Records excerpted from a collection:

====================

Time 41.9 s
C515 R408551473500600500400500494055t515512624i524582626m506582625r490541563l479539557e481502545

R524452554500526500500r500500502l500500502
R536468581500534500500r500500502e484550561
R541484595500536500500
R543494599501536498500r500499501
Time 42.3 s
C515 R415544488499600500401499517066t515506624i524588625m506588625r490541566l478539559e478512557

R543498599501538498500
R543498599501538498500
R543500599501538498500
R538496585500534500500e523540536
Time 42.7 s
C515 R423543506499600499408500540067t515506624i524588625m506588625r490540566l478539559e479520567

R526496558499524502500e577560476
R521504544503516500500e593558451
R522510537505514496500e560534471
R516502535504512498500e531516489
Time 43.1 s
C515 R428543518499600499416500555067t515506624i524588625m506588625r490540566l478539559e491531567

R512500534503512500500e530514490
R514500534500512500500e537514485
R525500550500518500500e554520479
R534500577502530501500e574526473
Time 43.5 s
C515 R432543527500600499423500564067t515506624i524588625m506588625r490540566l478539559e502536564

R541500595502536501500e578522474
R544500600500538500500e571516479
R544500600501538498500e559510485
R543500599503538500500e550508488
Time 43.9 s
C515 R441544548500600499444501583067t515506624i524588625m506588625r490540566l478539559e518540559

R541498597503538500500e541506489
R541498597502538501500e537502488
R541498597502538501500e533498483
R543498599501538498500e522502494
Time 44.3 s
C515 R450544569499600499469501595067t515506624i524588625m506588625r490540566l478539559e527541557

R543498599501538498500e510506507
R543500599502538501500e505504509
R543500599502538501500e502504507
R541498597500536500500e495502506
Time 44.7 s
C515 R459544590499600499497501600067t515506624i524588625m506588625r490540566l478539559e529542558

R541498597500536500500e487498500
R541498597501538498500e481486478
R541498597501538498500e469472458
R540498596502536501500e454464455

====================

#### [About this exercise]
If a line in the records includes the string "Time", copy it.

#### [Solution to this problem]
Time 41.9 s
Time 42.3 s
Time 42.7 s
Time 43.1 s
Time 43.5 s
Time 43.9 s
Time 44.3 s
Time 44.7 s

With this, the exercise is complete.